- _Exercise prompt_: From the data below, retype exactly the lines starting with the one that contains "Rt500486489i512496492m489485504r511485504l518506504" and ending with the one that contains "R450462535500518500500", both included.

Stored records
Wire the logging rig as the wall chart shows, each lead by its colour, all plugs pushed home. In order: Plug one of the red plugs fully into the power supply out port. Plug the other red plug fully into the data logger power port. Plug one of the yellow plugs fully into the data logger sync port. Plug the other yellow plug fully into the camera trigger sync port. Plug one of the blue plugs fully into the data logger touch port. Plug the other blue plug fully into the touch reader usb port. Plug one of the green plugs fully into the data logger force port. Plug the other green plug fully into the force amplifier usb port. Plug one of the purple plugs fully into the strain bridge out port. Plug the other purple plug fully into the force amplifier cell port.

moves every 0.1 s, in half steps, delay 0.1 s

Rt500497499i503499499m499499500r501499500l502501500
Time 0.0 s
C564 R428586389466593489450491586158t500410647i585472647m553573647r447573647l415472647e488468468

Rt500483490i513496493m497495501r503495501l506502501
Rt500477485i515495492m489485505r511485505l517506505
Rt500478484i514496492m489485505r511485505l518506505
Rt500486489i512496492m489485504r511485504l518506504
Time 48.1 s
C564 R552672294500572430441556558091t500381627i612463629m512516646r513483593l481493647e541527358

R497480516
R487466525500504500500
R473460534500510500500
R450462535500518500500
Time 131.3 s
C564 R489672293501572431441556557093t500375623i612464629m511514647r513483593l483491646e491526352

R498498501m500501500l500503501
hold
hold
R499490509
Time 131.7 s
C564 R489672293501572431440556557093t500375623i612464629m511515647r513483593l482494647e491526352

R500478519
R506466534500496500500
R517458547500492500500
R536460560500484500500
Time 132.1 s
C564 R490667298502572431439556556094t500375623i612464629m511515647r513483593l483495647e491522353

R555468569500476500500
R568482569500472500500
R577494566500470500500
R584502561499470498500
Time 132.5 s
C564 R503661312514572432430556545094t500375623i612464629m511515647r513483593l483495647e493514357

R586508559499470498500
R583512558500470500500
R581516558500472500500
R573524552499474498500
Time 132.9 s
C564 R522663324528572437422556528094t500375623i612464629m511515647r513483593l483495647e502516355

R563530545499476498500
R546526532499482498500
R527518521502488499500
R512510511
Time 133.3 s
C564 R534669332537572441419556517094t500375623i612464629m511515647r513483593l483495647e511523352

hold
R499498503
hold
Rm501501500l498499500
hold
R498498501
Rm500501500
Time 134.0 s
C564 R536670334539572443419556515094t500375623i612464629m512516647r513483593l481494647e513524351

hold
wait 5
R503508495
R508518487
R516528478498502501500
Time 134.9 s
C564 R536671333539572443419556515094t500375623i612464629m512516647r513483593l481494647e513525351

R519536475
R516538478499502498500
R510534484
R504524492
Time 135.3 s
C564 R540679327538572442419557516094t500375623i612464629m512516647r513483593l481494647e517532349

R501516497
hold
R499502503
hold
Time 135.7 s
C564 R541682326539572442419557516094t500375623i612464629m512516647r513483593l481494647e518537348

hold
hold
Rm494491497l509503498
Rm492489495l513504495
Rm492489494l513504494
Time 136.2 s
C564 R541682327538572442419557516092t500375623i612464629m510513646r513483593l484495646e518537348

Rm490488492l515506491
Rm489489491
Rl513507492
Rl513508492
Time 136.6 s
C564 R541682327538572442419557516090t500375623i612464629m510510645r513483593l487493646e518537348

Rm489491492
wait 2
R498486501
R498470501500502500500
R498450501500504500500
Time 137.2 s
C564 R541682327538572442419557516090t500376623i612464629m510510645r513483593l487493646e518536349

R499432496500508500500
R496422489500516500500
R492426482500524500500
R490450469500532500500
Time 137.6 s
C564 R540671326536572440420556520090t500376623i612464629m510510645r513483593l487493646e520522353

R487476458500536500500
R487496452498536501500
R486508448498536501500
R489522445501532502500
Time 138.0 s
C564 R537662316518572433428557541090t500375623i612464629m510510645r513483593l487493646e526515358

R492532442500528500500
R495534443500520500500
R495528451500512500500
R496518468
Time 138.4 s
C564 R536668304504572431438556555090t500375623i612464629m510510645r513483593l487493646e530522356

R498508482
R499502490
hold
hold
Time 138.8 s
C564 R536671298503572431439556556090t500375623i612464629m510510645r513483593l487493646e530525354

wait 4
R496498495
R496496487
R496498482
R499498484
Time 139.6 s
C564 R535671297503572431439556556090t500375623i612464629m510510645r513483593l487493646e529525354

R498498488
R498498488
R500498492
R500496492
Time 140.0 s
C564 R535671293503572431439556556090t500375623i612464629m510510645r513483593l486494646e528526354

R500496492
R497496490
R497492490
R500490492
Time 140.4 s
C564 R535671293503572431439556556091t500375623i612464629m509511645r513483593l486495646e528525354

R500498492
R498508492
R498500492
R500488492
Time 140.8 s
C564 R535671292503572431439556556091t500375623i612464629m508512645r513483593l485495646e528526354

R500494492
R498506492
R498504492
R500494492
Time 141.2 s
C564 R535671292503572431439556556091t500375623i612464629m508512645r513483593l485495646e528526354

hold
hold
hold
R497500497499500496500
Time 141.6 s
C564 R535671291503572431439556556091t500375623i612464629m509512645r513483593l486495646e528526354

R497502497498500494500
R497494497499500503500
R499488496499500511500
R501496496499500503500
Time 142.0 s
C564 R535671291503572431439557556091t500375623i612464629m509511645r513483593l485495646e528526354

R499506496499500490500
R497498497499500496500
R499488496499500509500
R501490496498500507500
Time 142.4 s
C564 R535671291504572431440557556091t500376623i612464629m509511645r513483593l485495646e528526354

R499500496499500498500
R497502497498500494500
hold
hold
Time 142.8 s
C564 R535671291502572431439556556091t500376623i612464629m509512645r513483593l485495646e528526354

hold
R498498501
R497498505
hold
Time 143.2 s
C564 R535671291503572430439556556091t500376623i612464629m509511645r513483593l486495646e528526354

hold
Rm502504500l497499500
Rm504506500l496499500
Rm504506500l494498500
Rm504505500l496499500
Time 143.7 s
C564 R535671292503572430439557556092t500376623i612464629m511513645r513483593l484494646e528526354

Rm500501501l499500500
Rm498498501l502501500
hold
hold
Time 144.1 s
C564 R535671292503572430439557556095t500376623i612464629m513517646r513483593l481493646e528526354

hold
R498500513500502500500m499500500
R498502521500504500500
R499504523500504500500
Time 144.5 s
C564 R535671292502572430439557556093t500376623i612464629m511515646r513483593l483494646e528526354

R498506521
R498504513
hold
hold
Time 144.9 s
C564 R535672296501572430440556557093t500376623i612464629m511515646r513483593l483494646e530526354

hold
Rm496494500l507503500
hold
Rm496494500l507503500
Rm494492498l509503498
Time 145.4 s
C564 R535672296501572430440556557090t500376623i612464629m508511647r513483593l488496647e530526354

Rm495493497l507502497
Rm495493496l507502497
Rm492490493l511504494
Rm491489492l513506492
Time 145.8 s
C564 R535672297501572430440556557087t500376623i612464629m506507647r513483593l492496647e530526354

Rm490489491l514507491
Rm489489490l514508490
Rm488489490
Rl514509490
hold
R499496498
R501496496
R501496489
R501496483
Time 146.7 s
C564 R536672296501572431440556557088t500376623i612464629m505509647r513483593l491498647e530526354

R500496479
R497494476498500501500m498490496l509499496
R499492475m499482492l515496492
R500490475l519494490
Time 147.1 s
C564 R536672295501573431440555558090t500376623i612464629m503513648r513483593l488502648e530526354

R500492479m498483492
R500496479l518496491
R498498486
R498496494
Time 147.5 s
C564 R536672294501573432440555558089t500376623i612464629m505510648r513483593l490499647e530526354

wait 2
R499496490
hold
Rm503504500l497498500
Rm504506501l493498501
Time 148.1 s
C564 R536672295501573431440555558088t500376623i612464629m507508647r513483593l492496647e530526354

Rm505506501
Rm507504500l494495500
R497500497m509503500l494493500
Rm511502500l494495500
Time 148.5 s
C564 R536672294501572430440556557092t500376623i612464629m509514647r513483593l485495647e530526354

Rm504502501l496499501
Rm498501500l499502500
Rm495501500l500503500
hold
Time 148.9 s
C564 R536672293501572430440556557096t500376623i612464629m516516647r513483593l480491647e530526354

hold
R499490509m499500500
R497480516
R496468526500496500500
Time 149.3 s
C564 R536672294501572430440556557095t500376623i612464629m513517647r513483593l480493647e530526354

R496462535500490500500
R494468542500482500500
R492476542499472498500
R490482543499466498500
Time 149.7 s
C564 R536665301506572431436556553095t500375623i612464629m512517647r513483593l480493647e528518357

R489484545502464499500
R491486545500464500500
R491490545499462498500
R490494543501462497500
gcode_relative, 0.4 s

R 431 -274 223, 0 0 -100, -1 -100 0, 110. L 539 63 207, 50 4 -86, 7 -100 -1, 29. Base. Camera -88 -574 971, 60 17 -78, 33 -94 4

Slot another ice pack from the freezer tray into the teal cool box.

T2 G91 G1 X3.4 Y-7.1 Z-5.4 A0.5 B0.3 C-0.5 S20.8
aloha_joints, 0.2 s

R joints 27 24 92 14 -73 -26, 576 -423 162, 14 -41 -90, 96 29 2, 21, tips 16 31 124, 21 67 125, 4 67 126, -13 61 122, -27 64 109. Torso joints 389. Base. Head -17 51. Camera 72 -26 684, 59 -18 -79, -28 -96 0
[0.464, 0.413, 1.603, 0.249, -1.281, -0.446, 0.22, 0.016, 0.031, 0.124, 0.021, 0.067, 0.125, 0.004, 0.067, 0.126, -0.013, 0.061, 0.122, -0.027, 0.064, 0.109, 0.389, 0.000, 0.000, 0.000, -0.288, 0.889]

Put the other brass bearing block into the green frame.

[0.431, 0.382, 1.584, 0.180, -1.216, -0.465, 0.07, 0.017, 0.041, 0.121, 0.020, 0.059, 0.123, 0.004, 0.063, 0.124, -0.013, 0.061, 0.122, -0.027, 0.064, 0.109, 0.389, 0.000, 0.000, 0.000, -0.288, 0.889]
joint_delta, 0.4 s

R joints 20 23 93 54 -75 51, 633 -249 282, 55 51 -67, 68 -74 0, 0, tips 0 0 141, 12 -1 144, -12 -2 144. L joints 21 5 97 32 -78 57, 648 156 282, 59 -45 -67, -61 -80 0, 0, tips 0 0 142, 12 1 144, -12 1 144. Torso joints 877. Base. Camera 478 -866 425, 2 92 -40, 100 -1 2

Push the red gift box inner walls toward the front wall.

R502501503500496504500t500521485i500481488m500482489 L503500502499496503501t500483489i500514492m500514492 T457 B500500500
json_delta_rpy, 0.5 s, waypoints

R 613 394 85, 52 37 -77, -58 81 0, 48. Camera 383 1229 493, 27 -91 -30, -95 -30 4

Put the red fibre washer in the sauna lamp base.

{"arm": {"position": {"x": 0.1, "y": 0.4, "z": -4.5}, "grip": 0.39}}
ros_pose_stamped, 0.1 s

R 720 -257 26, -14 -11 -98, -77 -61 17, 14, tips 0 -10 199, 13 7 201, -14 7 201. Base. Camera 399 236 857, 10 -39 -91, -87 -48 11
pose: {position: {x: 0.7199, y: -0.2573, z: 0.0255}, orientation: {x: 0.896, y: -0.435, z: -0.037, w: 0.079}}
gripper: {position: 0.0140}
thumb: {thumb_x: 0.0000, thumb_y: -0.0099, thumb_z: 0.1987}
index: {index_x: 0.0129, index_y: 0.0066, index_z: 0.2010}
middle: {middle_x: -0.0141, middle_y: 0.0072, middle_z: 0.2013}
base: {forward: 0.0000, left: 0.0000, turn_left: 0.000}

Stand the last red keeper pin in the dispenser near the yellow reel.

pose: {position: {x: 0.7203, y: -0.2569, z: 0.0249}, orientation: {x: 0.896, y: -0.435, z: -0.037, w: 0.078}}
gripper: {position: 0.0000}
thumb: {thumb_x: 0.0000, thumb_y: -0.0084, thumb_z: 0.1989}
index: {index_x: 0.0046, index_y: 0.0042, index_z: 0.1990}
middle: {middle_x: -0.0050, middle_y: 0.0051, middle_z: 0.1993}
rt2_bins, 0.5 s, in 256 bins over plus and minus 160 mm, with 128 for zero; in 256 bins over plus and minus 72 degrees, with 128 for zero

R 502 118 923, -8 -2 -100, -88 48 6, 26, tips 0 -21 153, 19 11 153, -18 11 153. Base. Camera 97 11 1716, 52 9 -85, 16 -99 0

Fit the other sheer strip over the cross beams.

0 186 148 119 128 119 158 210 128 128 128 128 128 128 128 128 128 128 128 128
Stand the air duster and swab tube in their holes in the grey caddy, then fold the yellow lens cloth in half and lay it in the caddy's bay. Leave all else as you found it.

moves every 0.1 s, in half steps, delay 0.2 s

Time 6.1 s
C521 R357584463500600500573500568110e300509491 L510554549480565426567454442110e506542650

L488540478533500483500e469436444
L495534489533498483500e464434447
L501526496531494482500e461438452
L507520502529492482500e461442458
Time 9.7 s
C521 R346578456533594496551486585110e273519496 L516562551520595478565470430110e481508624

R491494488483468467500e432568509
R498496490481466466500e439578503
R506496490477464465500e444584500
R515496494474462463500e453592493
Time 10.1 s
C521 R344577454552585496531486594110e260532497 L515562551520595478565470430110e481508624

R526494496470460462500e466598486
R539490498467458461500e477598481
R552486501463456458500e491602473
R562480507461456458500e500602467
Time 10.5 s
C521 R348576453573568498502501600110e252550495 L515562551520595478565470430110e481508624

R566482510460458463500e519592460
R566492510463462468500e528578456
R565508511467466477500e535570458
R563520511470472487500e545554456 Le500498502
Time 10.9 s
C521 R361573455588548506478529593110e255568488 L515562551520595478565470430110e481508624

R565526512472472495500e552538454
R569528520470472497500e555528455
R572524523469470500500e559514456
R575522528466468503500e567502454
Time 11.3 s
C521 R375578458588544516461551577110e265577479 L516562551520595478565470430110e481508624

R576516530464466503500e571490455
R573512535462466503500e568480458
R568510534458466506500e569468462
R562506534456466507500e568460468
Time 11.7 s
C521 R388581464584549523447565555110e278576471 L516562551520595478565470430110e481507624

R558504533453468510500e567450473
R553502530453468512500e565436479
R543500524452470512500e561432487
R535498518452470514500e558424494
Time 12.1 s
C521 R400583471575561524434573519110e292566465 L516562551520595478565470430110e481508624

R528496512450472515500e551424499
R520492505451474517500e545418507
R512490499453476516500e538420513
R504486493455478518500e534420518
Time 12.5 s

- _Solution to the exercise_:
Rt500486489i512496492m489485504r511485504l518506504
Time 48.1 s
C564 R552672294500572430441556558091t500381627i612463629m512516646r513483593l481493647e541527358

R497480516
R487466525500504500500
R473460534500510500500
R450462535500518500500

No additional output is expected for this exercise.